28.06.2024 11:30:02 - dpa-AFX: HINTERGRUND/Messe Eurobike: Es geht um mehr als Freizeit

FRANKFURT (dpa-AFX) - Wenn am kommenden Mittwoch die Fahrrad-Leitmesse
Eurobike in Frankfurt ihre Tore öffnet, geht es um mehr als um Freizeitspaß. Das
Fahrrad, da sind sich die zum Begleitkongress versammelten Experten sicher, kann
auch einen großen Teil der Verkehrsprobleme in den Städten lösen und die
CO2-Probleme des Verkehrssektors in Luft auflösen.

Eine Vielzahl von technischen Neuerungen werden vom 3. bis zum 7. Juli
zunächst den Fachleuten und dann am Wochenende auch dem breiten Publikum
präsentiert. In schwierigen wirtschaftlichen Zeiten gibt es unter anderem
verfeinerte Elektro-Antriebe zu sehen und auf den verlängerten Probeparcours zu
erfahren, ebenso wie wendige Neukonstruktionen bei Lastenfahrrädern oder
digitale Lösungen für die kleinen Probleme des Radlerlebens.

Die Frankfurter Messe kommt zu einer für die Branche schwierigen Zeit. Nach
dem ausgelaufenen Corona-Boom war der deutsche Markt schon 2023 von einem
deutlichen Überangebot an Rädern geprägt, das bei schwacher Konjunktur nicht auf
eine ausreichende Nachfrage getroffen ist.

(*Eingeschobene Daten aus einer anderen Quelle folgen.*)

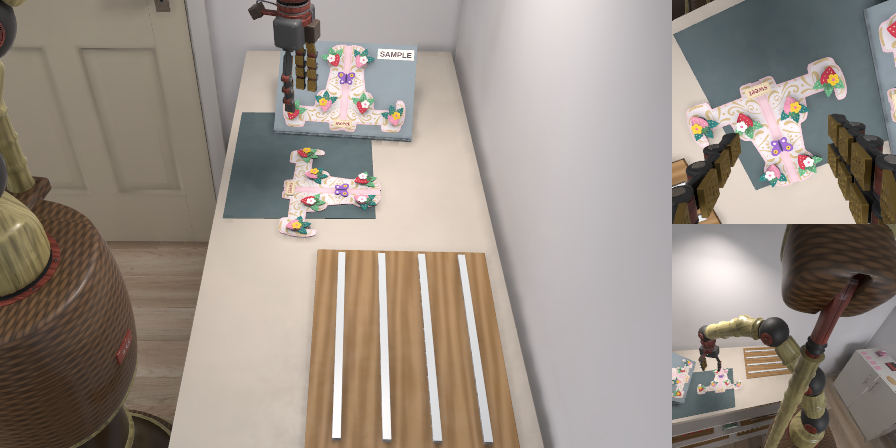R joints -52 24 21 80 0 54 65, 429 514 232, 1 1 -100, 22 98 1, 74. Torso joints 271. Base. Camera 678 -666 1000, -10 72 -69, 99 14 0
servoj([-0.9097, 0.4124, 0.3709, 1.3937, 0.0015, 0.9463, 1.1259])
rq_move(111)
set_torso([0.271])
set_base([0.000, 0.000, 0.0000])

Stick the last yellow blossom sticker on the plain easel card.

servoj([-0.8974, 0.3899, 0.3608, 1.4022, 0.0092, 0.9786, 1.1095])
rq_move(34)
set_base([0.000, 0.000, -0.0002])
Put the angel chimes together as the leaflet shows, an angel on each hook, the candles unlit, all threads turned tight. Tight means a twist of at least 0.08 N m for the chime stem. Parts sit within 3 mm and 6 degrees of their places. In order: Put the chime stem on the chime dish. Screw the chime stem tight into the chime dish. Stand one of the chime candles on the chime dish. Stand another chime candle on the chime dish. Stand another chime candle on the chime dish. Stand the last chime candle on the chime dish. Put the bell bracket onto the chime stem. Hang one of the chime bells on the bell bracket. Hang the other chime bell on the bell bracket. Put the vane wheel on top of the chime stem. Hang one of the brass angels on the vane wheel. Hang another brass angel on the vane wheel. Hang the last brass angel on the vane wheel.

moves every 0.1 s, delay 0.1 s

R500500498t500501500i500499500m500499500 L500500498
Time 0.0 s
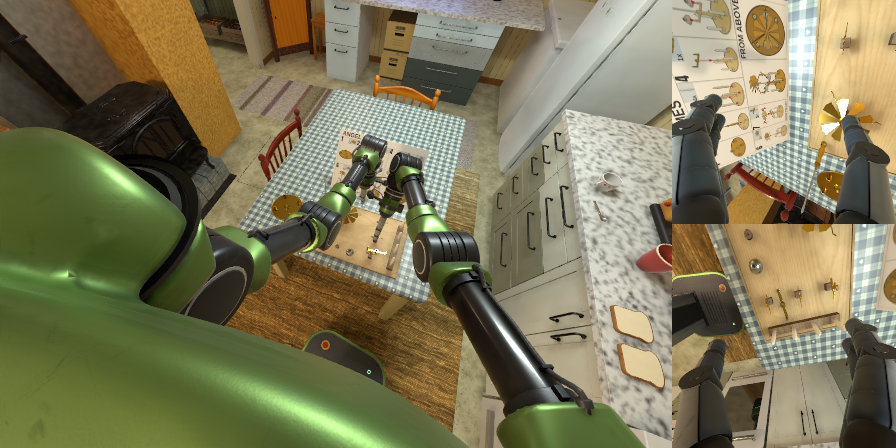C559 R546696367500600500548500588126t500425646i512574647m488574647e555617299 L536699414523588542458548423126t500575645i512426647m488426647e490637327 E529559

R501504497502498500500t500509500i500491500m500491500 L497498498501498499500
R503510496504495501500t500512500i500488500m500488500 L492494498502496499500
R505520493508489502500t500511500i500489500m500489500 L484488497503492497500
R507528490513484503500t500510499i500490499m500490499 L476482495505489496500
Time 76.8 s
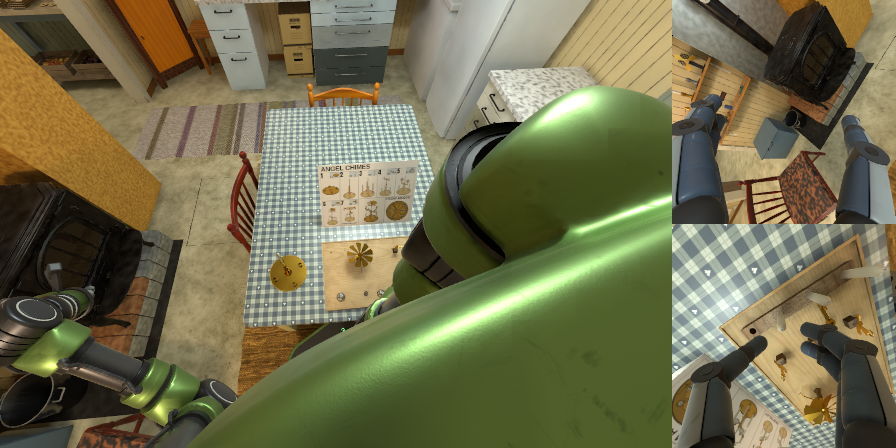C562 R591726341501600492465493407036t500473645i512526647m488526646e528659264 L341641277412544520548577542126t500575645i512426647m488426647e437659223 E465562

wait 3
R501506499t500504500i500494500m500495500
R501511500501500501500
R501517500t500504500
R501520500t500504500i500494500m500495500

Mit mehr als 1800 Ausstellern hat die
Eurobike im Vergleich zum Vorjahr knapp 100 Kunden verloren, aber gleichzeitig
neue und große Marken wie Giant oder Kalkhoff gewonnen, sagt Sprecher Frank
Gauß. Mit 150 000 Quadratmetern wird erneut das gesamte westliche Messegelände
bespielt.

Bio-Bikes bringen wenig Umsatz

4 Millionen Fahrräder und damit 600 000 weniger als im Vorjahr wurden 2023
in Deutschland verkauft, von denen erstmals die Mehrheit (2,1 Millionen Stück)
einen elektrischen Antrieb hatte. Mit einem erneut gestiegenen
Durchschnittspreis von knapp 3000 Euro sind die E-Bikes für Hersteller und
Handel das weit lukrativere Geschäft als die herkömmlichen, mit Muskelkraft
getriebenen "Bio-Bikes", die über alle Vertriebskanäle im Schnitt nur 470 Euro
brutto erlösten, wie der Industrieverband ZIV berichtet. Einzige Ausnahme sind
hochwertige Rennräder, die einer bestimmten Klientel durchaus auch als
Prestige-Objekt taugen.

Auf der Eurobike richten sich daher die meisten Blicke auf die weiteren
Entwicklungen bei den E-Bikes. Technisch verfeinern große Autozulieferer wie
Bosch, Mahle oder ZF die wesentlichen Komponenten wie Motoren, Batterien und
Steuerung unter anderem mit Anwendungen künstlicher Intelligenz. Ein
Leckerbissen für Technik-Freaks ist beispielsweise die kompakte
Motor-Getriebe-Einheit von Pinion, die in diesem Jahr auch als Automatik
vorgestellt wird. Der Experte Gunnar Fehlau vom Pressedienst Fahrrad hat zudem
das Dauer-Thema Gewicht als Mega-Trend ausgemacht. Kaum jemand benötige im
Alltag oder auf der Feierabendrunde immer stärkere Motoren und größere Akkus.
Stattdessen müssten Pendler-Bikes wie auch Lastenräder leicht und damit
handhabbar sein.

Frühe Rabattschlacht

Doch auch im laufenden Jahr hatte die wetterfühlige Branche Pech mit der
Witterung im durchwachsenen Frühjahr. Die Rabattschlacht hat noch früher
begonnen als üblich. Schon im Frühsommer sind renommierte Marken wie Koga oder
Specialized mit offen beworbenen Preisnachlässen im Markt. Auch manche
Fachhändler werben bereits mit Preisnachlässen. "Auch 2024 wird noch einmal ein
sehr schwieriges Jahr", sagt Wasilis von Rauch von der Initiative Zukunft
Fahrrad, der erst für 2025 ein neues Normal-Level erwartet.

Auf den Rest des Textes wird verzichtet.